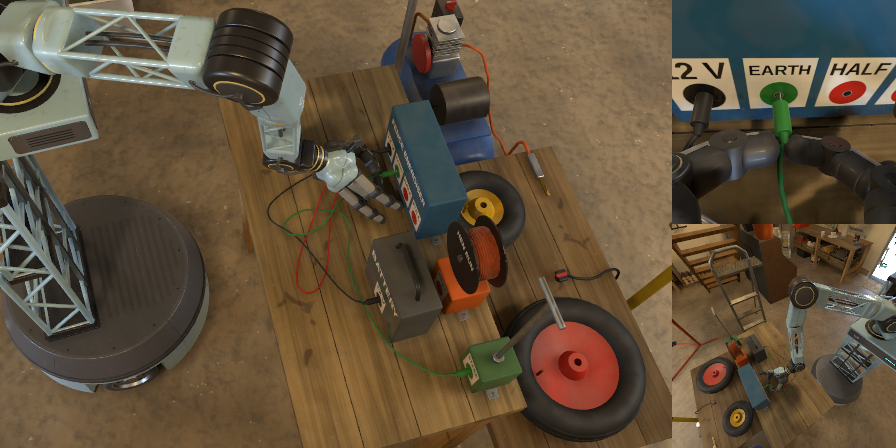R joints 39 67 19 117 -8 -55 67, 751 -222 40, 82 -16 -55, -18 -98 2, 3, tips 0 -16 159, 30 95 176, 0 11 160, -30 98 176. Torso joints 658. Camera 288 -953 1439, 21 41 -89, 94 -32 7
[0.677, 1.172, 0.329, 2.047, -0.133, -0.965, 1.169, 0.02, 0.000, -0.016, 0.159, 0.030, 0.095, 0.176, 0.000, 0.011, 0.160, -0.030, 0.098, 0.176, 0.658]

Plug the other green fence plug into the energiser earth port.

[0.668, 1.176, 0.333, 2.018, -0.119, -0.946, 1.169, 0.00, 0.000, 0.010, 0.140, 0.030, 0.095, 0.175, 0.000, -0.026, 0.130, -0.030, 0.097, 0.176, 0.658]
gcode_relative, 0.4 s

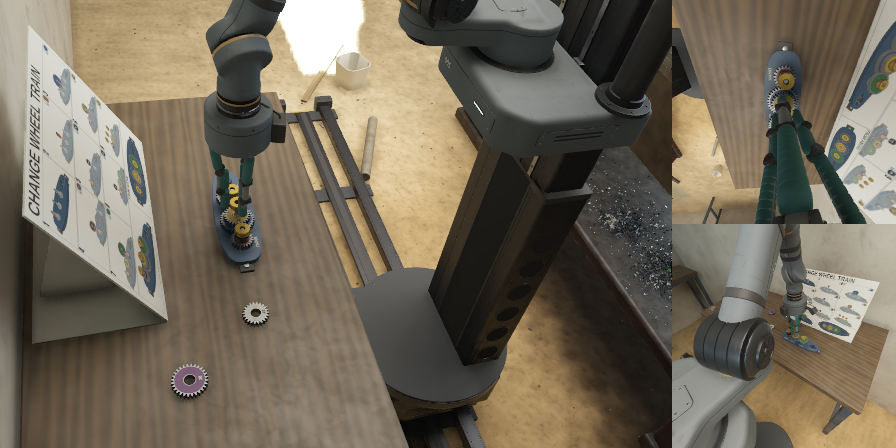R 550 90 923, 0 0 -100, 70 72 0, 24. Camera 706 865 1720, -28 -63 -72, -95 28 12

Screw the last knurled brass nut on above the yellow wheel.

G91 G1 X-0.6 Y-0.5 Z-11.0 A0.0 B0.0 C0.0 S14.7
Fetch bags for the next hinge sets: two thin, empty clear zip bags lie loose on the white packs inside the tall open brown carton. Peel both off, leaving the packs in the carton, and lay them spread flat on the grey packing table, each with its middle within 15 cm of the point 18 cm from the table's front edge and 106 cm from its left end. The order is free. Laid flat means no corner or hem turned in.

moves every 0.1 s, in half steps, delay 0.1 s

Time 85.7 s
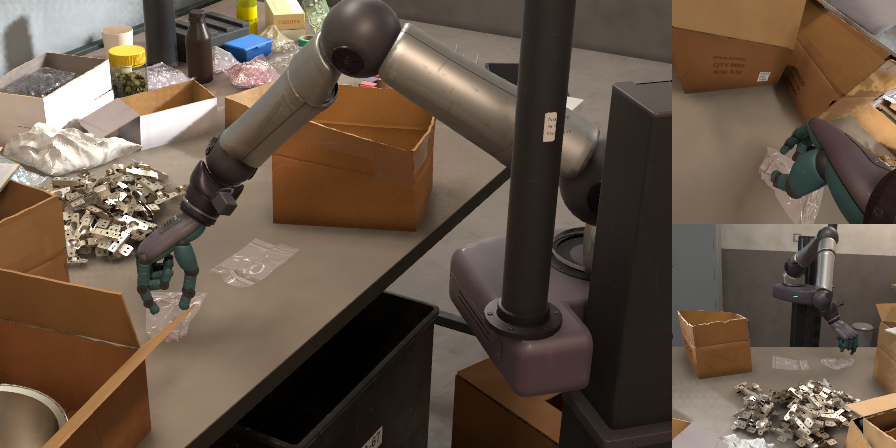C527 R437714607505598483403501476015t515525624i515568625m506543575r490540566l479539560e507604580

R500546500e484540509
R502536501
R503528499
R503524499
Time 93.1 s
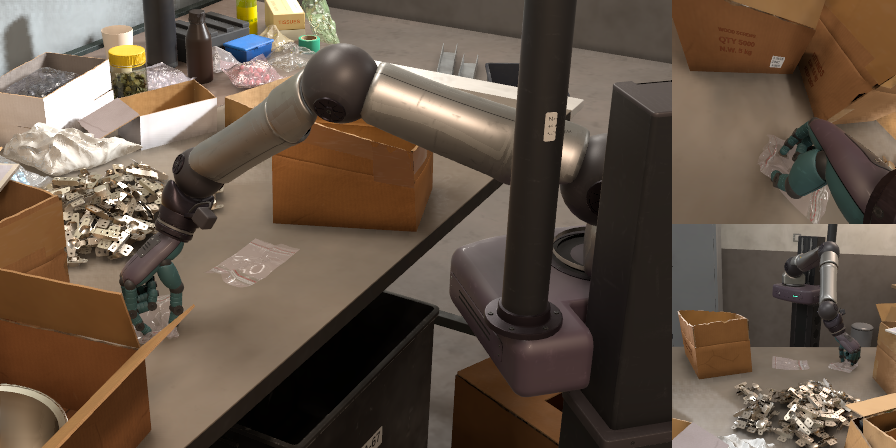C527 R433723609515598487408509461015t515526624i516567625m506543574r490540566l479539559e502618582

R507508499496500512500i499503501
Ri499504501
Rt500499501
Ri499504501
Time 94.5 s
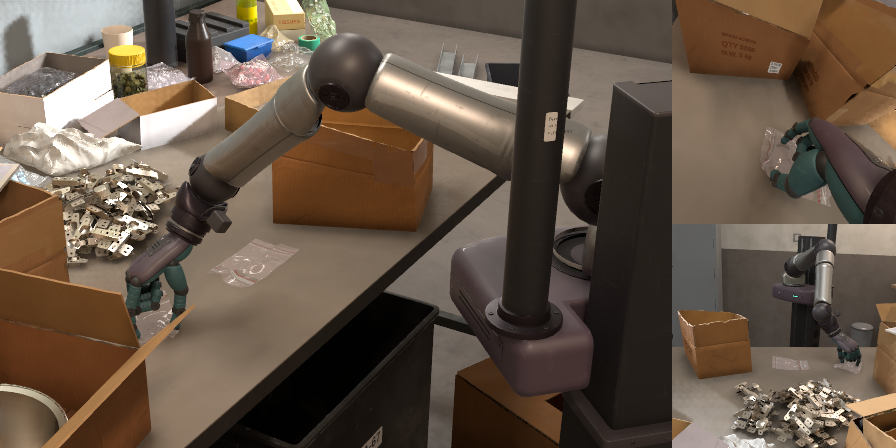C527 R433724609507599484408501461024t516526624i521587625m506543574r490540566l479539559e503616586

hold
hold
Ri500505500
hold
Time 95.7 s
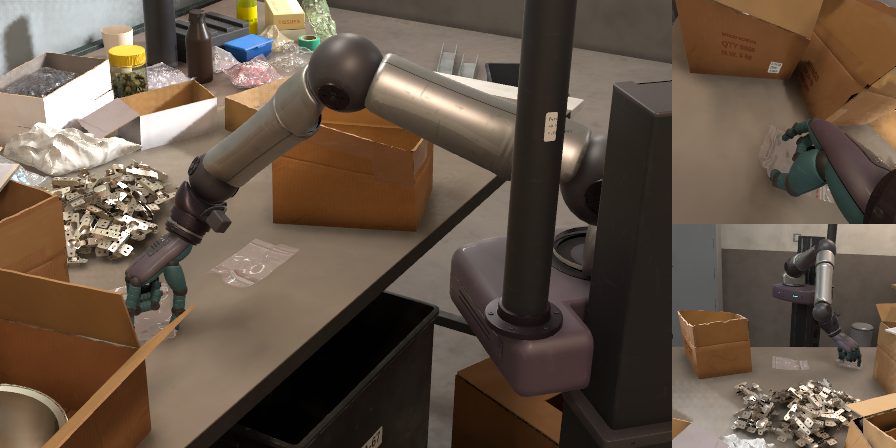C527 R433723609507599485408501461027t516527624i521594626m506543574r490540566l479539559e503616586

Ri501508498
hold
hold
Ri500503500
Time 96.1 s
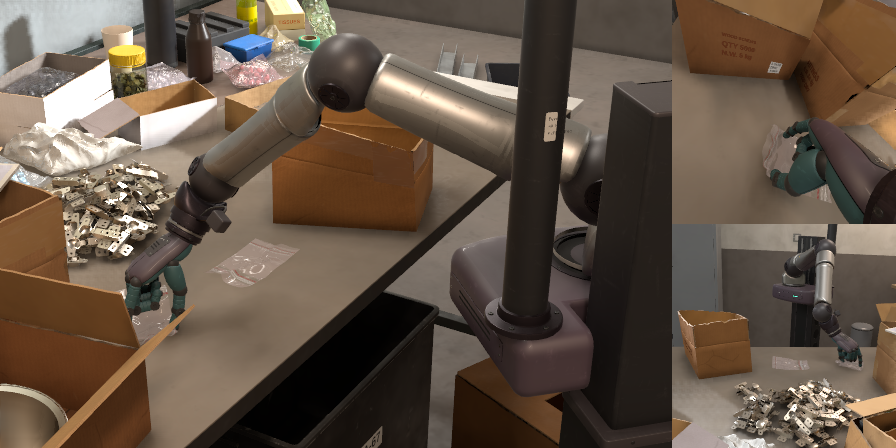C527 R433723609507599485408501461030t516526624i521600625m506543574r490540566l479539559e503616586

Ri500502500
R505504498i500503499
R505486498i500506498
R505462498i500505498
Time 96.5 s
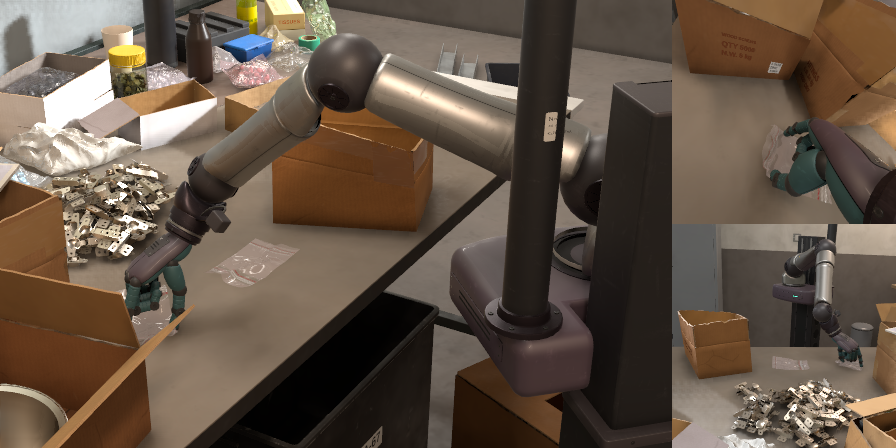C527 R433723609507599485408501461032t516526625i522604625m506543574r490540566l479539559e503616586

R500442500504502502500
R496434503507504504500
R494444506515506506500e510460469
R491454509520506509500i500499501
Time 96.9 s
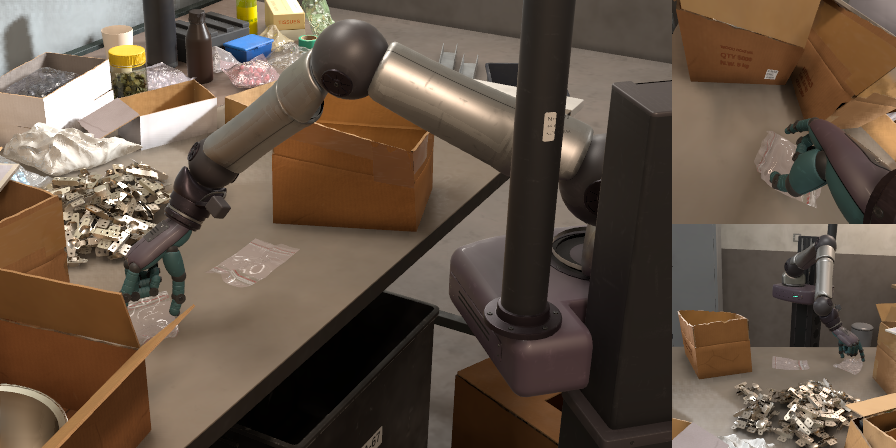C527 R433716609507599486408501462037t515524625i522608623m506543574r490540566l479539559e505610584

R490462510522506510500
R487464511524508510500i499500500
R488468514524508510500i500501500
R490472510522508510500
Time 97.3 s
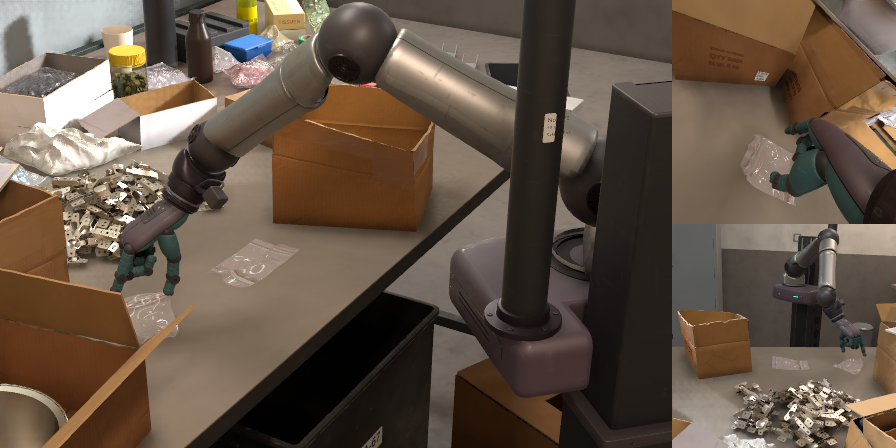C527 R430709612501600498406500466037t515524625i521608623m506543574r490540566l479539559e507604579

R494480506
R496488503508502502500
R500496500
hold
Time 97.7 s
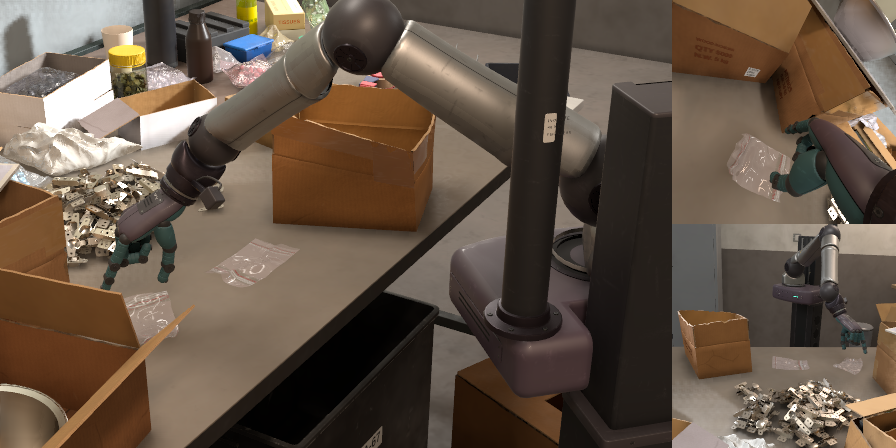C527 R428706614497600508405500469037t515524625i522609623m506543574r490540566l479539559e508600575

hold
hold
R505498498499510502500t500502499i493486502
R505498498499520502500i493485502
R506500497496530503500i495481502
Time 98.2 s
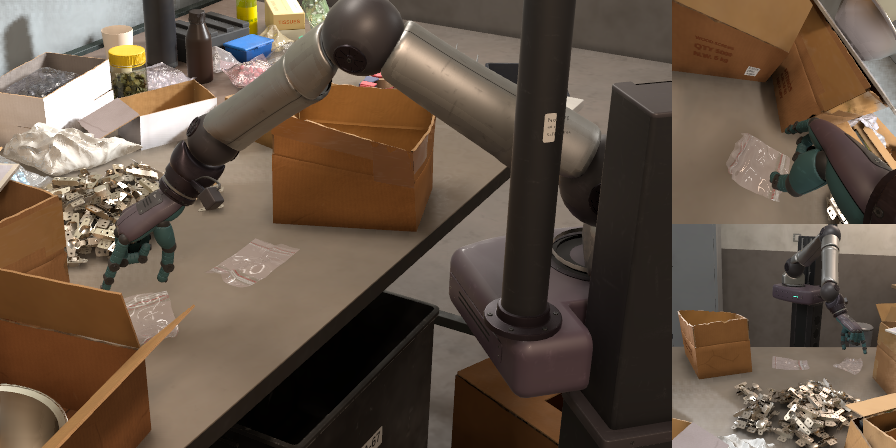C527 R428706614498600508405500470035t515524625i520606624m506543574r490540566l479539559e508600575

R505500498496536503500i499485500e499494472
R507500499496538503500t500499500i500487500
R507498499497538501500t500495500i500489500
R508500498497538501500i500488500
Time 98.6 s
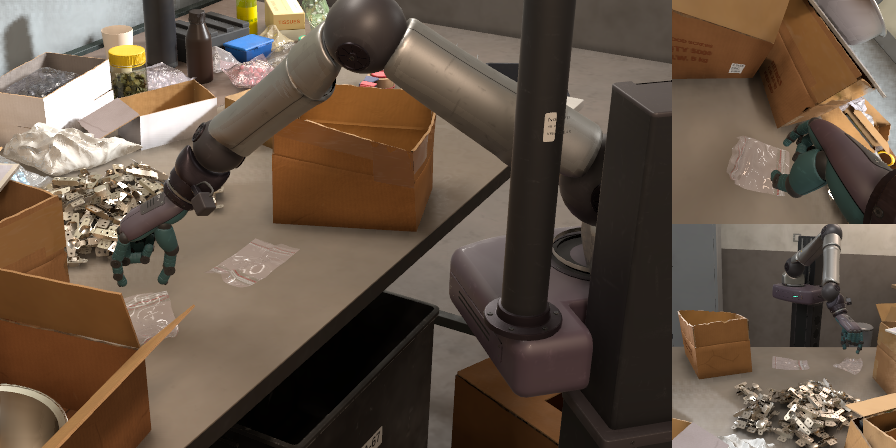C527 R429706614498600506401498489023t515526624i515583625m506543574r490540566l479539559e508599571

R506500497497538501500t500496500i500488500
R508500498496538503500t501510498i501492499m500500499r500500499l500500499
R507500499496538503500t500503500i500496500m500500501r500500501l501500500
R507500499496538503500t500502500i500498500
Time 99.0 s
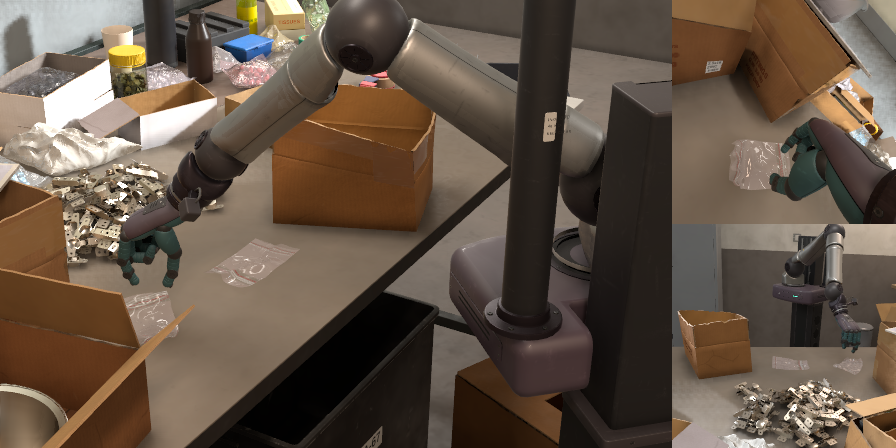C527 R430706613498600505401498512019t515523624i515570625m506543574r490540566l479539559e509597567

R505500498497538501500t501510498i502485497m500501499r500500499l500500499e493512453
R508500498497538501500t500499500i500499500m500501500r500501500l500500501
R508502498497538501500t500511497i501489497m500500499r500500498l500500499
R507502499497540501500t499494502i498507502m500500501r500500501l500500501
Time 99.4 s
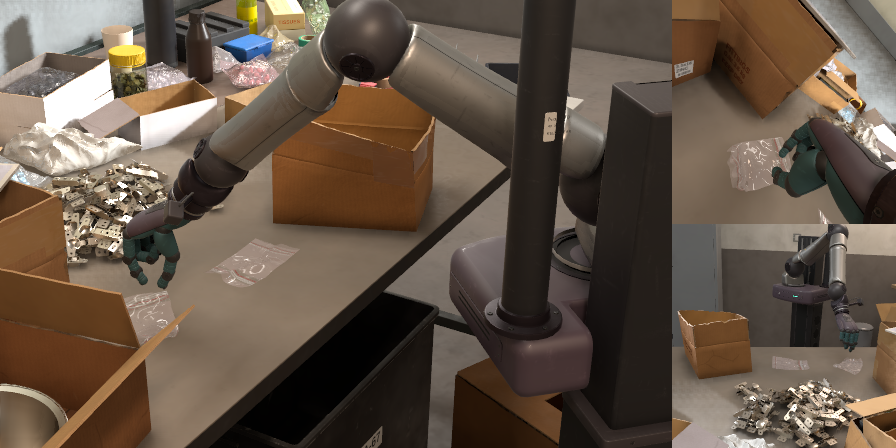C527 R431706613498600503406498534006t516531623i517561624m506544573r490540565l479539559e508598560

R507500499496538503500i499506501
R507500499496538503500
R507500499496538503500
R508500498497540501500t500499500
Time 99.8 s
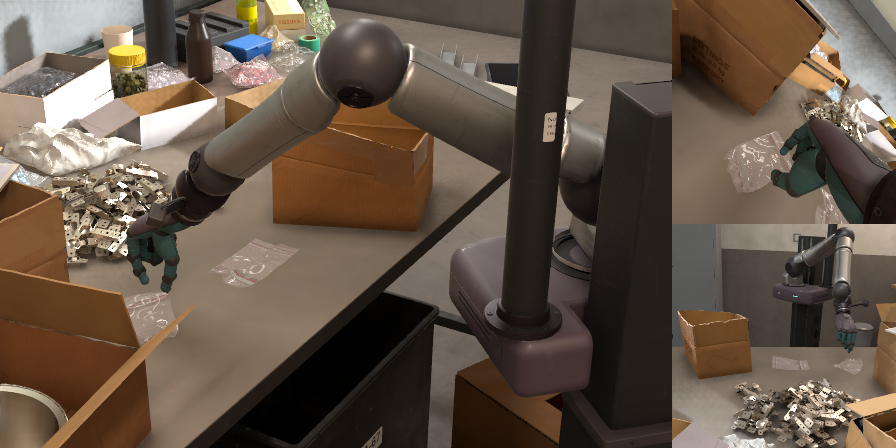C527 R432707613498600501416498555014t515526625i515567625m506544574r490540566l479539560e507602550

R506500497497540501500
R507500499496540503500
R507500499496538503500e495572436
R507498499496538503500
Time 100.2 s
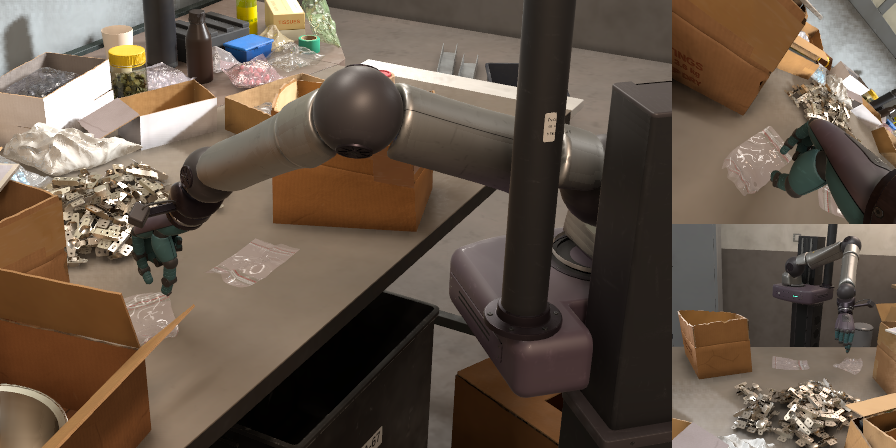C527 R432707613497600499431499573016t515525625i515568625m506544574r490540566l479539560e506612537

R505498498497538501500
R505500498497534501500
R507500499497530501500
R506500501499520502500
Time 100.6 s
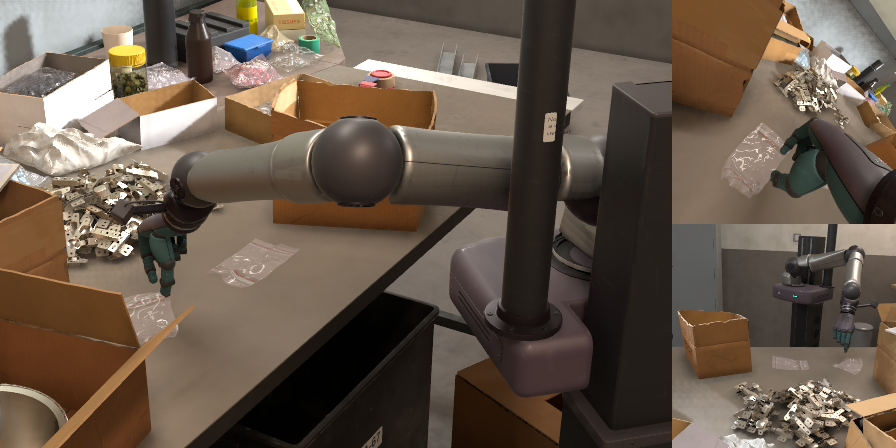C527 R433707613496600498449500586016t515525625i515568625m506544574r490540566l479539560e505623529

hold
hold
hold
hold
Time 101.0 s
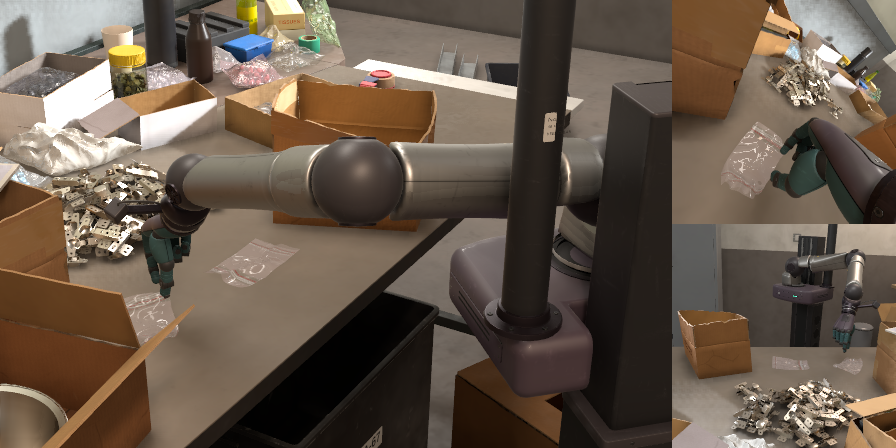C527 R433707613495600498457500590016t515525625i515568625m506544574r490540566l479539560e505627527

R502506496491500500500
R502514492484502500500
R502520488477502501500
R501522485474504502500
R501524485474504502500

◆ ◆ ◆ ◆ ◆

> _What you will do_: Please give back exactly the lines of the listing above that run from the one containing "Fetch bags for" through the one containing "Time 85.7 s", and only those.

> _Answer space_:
Fetch bags for the next hinge sets: two thin, empty clear zip bags lie loose on the white packs inside the tall open brown carton. Peel both off, leaving the packs in the carton, and lay them spread flat on the grey packing table, each with its middle within 15 cm of the point 18 cm from the table's front edge and 106 cm from its left end. The order is free. Laid flat means no corner or hem turned in.

moves every 0.1 s, in half steps, delay 0.1 s

Time 85.7 s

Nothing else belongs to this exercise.